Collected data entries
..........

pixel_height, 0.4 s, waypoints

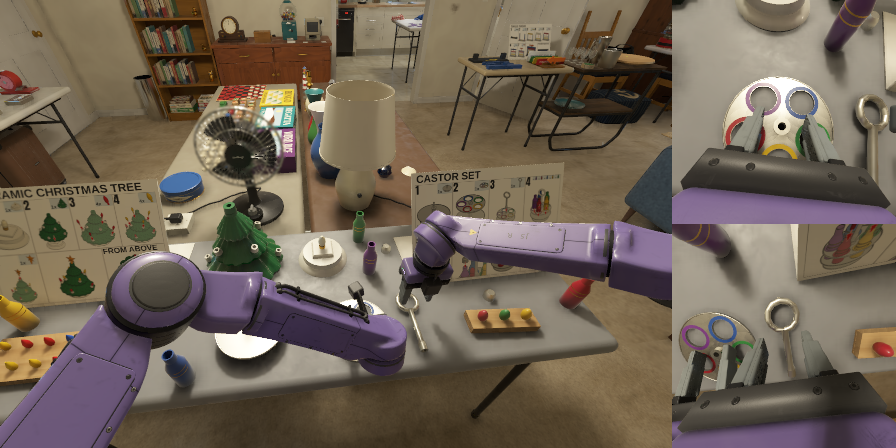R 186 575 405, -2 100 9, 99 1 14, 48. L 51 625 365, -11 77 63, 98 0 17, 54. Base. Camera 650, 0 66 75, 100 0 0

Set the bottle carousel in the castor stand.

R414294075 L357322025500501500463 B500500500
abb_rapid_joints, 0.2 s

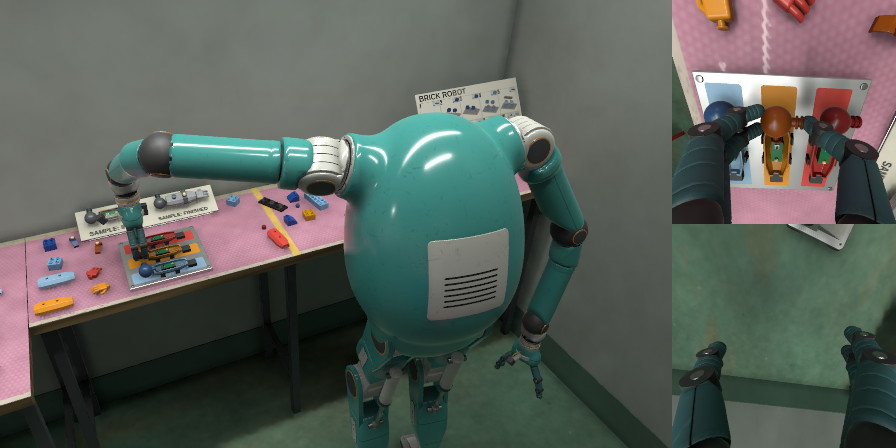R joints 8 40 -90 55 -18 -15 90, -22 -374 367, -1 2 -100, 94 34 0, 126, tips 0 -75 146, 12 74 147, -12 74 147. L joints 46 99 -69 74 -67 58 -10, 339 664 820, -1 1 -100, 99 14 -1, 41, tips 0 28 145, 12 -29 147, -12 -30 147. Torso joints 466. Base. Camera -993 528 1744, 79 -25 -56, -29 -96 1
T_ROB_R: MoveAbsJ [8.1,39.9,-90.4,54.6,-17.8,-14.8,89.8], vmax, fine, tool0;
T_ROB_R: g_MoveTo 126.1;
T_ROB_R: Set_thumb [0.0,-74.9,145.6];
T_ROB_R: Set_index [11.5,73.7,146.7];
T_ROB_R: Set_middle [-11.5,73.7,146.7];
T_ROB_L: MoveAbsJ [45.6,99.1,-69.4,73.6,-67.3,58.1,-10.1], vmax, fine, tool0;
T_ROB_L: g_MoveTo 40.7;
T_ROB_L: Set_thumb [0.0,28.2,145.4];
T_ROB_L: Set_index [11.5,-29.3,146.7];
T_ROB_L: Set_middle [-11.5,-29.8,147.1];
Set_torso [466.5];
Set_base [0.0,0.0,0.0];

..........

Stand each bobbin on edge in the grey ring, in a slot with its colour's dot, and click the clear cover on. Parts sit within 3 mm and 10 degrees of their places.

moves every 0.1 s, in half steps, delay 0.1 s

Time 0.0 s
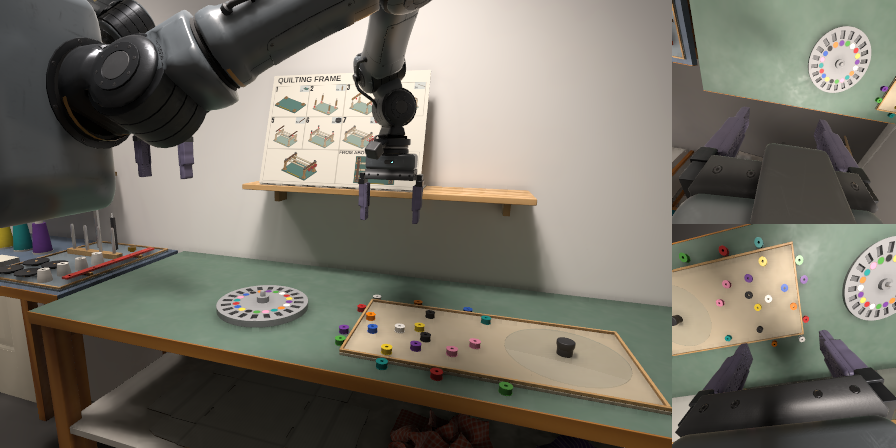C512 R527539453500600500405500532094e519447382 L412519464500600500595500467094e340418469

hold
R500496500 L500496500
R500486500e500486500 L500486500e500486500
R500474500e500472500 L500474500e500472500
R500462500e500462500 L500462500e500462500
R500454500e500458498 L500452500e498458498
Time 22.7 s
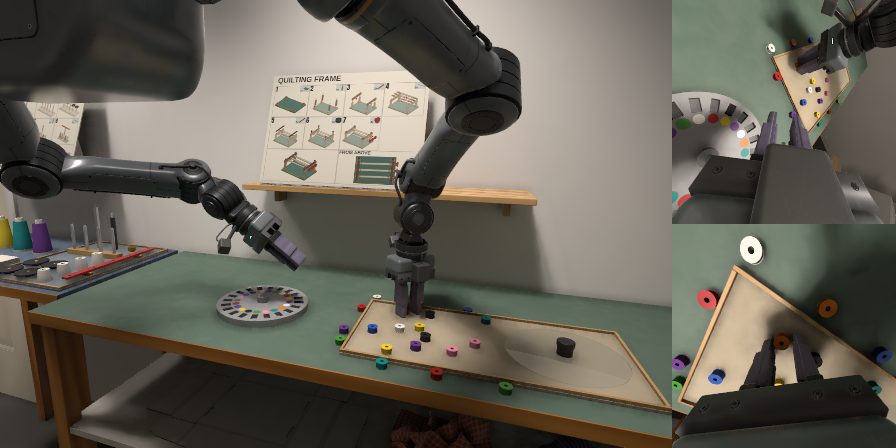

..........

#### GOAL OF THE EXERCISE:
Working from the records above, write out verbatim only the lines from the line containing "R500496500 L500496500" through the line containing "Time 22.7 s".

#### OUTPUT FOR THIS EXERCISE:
R500496500 L500496500
R500486500e500486500 L500486500e500486500
R500474500e500472500 L500474500e500472500
R500462500e500462500 L500462500e500462500
R500454500e500458498 L500452500e498458498
Time 22.7 s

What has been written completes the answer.